Hallucigenia is an extinct genus of animal found as fossils in the Middle Cambrian-aged Burgess Shale formation of British Columbia, Canada, represented by the species H. sparsa, and in the Lower Cambrian Maotianshan shale of China, represented by the species H. fortis. The genus name was coined by Simon Conway Morris when he re-examined the various specimens of Charles Walcott's Burgess Shale worm genus Canadia in 1979. Conway Morris found that what Walcott had called one genus in fact included several quite different animals.
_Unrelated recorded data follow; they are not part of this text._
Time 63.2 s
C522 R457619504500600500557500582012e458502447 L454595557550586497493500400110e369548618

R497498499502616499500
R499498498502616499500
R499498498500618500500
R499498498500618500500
One of them was so unusual that nothing about it made much sense. Since the species clearly was not a polychaete worm, Conway Morris had to provide a new generic name to replace Canadia. Conway Morris named the species Hallucigenia sparsa because of its "bizarre and dream-like quality" (like a hallucination). Hallucigenia was initially considered by Stephen Jay Gould to be unrelated to any living species, but most palaeontologists now believe that the species was an ancestor of modern arthropods.[1][2]


Description and investigation

109 specimens of Hallucigenia are known from the Greater Phyllopod bed, where they comprise 0.3% of the community.[3] The 0.5 to 3 cm-long animal is wormlike — that is, long and narrow — with a poorly defined blob, or stain, on one end. This "blob" was arbitrarily designated the 'head' even though it had none of the features generally associated with heads: mouth, eyes, or other sensory organs. According to Morris' original interpretation, the animal has seven pincer-tipped tentacles lined up on one side and seven pairs of jointed spines on the other. Six of the tentacles were paired with spines, with one in front of the spines. There were also six smaller tentacles which may be configured in three pairs behind the seven larger ones. In addition, the body continued with a flexible, tube-like, tail-like extension behind the tentacles.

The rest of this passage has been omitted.